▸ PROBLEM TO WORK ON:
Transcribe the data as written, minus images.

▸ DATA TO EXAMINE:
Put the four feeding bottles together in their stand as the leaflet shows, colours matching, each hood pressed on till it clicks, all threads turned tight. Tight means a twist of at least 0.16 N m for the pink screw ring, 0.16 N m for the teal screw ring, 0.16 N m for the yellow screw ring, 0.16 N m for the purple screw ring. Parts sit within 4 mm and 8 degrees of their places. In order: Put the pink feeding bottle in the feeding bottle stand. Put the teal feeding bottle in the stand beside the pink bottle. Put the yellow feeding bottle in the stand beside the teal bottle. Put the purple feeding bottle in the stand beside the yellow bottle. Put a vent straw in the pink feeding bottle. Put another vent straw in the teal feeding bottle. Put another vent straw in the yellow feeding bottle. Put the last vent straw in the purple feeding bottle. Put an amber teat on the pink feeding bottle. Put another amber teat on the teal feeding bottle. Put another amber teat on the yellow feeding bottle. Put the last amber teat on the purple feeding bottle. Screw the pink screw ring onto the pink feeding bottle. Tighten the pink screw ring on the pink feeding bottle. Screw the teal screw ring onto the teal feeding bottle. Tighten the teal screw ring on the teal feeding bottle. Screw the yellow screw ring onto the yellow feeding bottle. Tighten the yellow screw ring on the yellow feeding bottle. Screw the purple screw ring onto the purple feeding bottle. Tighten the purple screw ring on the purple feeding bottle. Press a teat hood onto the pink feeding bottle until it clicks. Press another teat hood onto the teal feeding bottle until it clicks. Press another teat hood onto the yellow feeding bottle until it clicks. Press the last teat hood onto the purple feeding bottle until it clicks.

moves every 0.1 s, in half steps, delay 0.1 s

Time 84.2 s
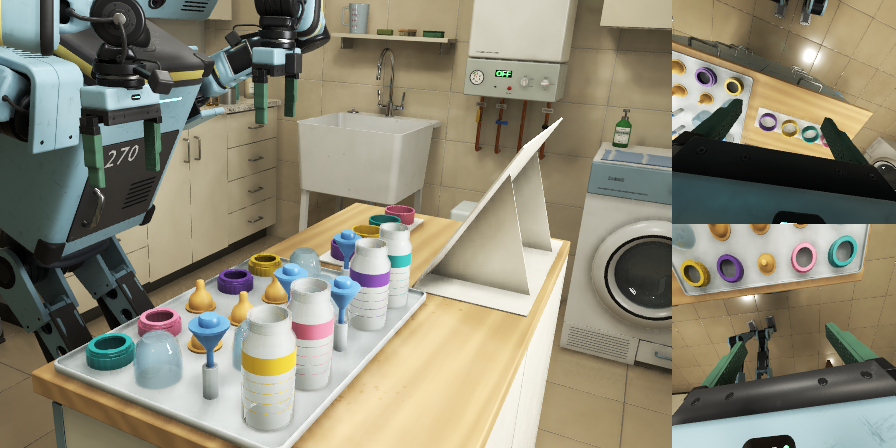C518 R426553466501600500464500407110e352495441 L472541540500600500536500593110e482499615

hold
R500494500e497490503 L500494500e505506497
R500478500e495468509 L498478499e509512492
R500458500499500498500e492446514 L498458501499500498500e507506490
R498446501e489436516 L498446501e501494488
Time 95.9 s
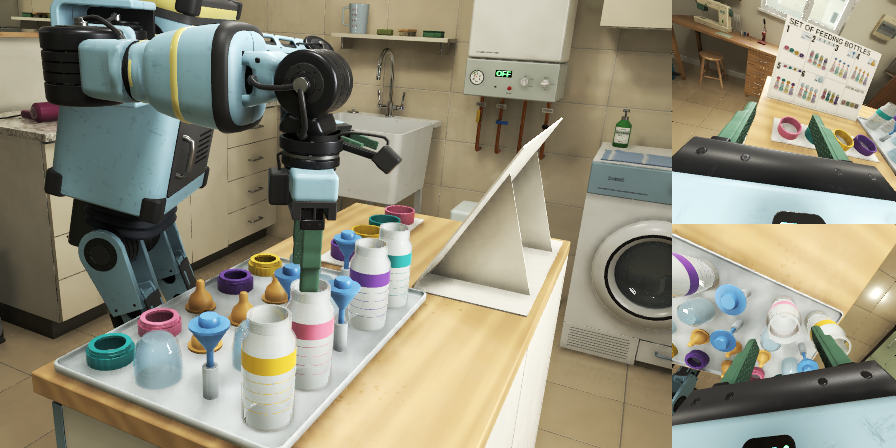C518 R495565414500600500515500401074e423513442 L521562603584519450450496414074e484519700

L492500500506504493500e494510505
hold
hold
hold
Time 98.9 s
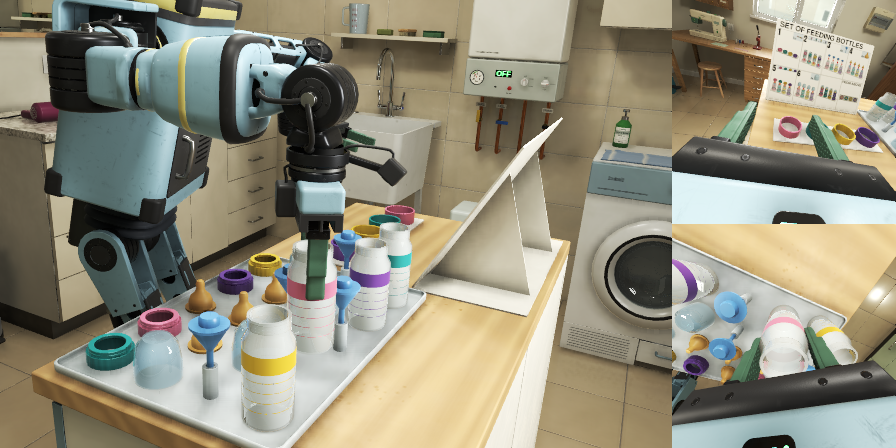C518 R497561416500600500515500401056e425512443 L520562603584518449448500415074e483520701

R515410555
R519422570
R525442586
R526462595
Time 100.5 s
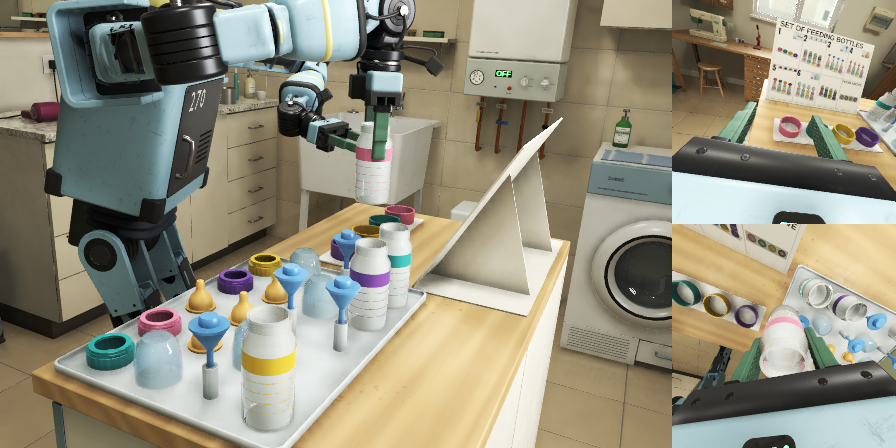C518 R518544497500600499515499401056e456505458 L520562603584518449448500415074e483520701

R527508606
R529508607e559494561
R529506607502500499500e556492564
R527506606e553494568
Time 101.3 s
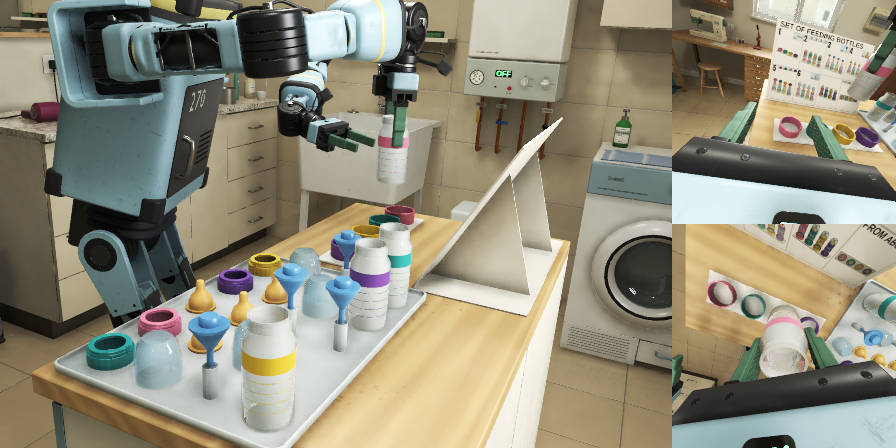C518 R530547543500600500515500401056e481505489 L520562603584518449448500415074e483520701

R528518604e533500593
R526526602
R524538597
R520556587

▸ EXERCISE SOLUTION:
Put the four feeding bottles together in their stand as the leaflet shows, colours matching, each hood pressed on till it clicks, all threads turned tight. Tight means a twist of at least 0.16 N m for the pink screw ring, 0.16 N m for the teal screw ring, 0.16 N m for the yellow screw ring, 0.16 N m for the purple screw ring. Parts sit within 4 mm and 8 degrees of their places. In order: Put the pink feeding bottle in the feeding bottle stand. Put the teal feeding bottle in the stand beside the pink bottle. Put the yellow feeding bottle in the stand beside the teal bottle. Put the purple feeding bottle in the stand beside the yellow bottle. Put a vent straw in the pink feeding bottle. Put another vent straw in the teal feeding bottle. Put another vent straw in the yellow feeding bottle. Put the last vent straw in the purple feeding bottle. Put an amber teat on the pink feeding bottle. Put another amber teat on the teal feeding bottle. Put another amber teat on the yellow feeding bottle. Put the last amber teat on the purple feeding bottle. Screw the pink screw ring onto the pink feeding bottle. Tighten the pink screw ring on the pink feeding bottle. Screw the teal screw ring onto the teal feeding bottle. Tighten the teal screw ring on the teal feeding bottle. Screw the yellow screw ring onto the yellow feeding bottle. Tighten the yellow screw ring on the yellow feeding bottle. Screw the purple screw ring onto the purple feeding bottle. Tighten the purple screw ring on the purple feeding bottle. Press a teat hood onto the pink feeding bottle until it clicks. Press another teat hood onto the teal feeding bottle until it clicks. Press another teat hood onto the yellow feeding bottle until it clicks. Press the last teat hood onto the purple feeding bottle until it clicks.

moves every 0.1 s, in half steps, delay 0.1 s

Time 84.2 s
C518 R426553466501600500464500407110e352495441 L472541540500600500536500593110e482499615

hold
R500494500e497490503 L500494500e505506497
R500478500e495468509 L498478499e509512492
R500458500499500498500e492446514 L498458501499500498500e507506490
R498446501e489436516 L498446501e501494488
Time 95.9 s
C518 R495565414500600500515500401074e423513442 L521562603584519450450496414074e484519700

L492500500506504493500e494510505
hold
hold
hold
Time 98.9 s
C518 R497561416500600500515500401056e425512443 L520562603584518449448500415074e483520701

R515410555
R519422570
R525442586
R526462595
Time 100.5 s
C518 R518544497500600499515499401056e456505458 L520562603584518449448500415074e483520701

R527508606
R529508607e559494561
R529506607502500499500e556492564
R527506606e553494568
Time 101.3 s
C518 R530547543500600500515500401056e481505489 L520562603584518449448500415074e483520701

R528518604e533500593
R526526602
R524538597
R520556587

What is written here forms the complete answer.